Sunday, December 15, 2013

Pitot test and calibration

This is the first part of a mini-series. The aim is to provide an introduction to the pitot test topic and to present a DIY oriented free calibration rig.

If a basic air data system is used then calibration and test of pitot tube is a routine operation, nevertheless is a compulsory procedure if a third party pitot is used.

Also for small RC/FPV/UAS test and calibration is fundamental, in this post we will examine general preliminary requirements for test equipment.


Figure P26.1 Pitot test equipment fitted on a plane, http://www.dfwinstruments.com

During test pitot static and total pressure ports are pneumatically connected to a test instrument and then a sequence of pressures are applied, at the same time the pitot speed readings are recorded.

Video P26.1 Video shot of static and airspeed test with an analog portable device 2:30

The IAS speed is defined 

Equation 26.1
$$IAS=\sqrt{\frac{2q_c}{\rho_{base}}}$$
with \(\rho_{base}=1,225 kg/m^3\) hence it is indipendent of current air density

After a period of time from initial calibration it is necessary to ensure that our sensor is reading the correct pressure value over the full operative range. Is to be noted that to test the pitot under true operating condition is necessary to mimic the static pressure and air temperature variations with altitude. To minimize test equipment cost and complexity, in a DIY vision, only the really basic tests will be considered.

To focus on the topic we examine a pitot test that uses a differential sensor with a pressure \(q_c\) range of 12,5 mBar or 1250 Pa.
Table P26.1 Ideal, no uncertainty, input-output characteristic of a Pitot

If the sensor input range is divided into five parts we obtain the following input-output correspondence. To personalize that table you can use the provided “experimental.ods” spreadsheet.

To increase test accuracy we record \(n\) multiple samples of input differential pressure and pitot IAS . Mean of pressure measurement and IAS measurements will be reported on a table and used during the acceptance test.
After a complete test run we get a table similar to the following.
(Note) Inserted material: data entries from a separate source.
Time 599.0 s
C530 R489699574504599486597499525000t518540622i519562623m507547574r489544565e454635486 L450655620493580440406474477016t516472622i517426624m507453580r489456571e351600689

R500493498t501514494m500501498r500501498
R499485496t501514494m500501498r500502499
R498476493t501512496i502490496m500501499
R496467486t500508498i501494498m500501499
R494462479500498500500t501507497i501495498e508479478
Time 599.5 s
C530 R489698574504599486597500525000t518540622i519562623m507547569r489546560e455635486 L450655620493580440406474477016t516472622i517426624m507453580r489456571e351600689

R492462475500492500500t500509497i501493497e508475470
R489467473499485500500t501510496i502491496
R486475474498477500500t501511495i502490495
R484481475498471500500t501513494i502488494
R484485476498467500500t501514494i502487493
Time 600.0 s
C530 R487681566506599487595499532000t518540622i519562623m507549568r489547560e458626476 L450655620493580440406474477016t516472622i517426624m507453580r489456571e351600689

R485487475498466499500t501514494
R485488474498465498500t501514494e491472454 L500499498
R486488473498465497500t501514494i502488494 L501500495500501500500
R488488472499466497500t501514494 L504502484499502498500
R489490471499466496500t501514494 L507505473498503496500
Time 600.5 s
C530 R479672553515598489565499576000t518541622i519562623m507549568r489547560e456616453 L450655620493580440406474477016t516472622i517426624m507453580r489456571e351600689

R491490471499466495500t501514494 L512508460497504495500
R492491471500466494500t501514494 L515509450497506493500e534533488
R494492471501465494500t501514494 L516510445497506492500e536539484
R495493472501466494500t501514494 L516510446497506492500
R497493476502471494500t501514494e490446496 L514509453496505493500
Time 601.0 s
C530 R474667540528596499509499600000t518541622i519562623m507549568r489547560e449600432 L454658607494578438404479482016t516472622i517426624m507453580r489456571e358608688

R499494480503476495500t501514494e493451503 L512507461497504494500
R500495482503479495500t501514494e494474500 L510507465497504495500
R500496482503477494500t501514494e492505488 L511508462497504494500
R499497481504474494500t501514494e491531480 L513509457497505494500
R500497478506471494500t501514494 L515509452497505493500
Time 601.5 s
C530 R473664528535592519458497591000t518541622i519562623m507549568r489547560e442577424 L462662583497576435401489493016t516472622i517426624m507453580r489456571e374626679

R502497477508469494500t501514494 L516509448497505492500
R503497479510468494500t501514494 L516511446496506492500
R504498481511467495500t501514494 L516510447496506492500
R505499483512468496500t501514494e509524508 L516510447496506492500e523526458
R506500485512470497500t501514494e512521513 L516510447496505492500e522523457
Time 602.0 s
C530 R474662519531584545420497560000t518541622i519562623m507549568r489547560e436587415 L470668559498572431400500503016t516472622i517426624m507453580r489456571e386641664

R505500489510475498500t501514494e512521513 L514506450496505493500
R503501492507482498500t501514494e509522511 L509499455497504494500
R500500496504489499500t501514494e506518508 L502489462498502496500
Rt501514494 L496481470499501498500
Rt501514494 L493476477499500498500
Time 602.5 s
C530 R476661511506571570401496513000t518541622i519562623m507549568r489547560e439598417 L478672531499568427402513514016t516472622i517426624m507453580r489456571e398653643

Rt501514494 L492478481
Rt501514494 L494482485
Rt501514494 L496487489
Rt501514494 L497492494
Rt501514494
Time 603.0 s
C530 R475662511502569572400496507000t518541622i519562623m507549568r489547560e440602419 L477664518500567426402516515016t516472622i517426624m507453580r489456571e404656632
Table P26.2 Example measurements results and IAS calculated values

The uncertainty calculation must be carried out and recorded, details will be shown in a dedicated post.
The proposed test allow to evaluate, at the same time, the correct functionality of the software and of the hardware

An important part of testing is to dispose of a stable platform that allows us to work in a comfortable way.

At this stage is possible to define some requirements for the hardware that will be used during tests.

Calibration rig general requirements :
-DIY technology and cost compatible
-Portable
-Variable calibration range
-Pitot and altimeter test capable
-Usable on the field and in laboratory
-Reduced maintenance
Based on precedent test and calibration experience the followings technical requirements have been individuated.

- Manual operated, to reduce overall cost.
- Static pressure range 130 000 Pa to 90 000 Pa.
-Differential pressure range 5000 Pa
-Pneumatic connections should avoid condensate to reach reference manometer/s
-The rig should allow the operator to :
    Connect static with total port
    Insulate pressure ports
    Drain condensate
- Reference manometer/manometers requirements are linked to pitot ranges and required accuracy, more detailed description in a successive post

Refer to the following scheme to visualize a preliminary layout.
Figure P26.2 Calibration rig layout scheme

Figure P26.3 Picture of piston prototype 

All the coments are welcome, prototype is under building an testing.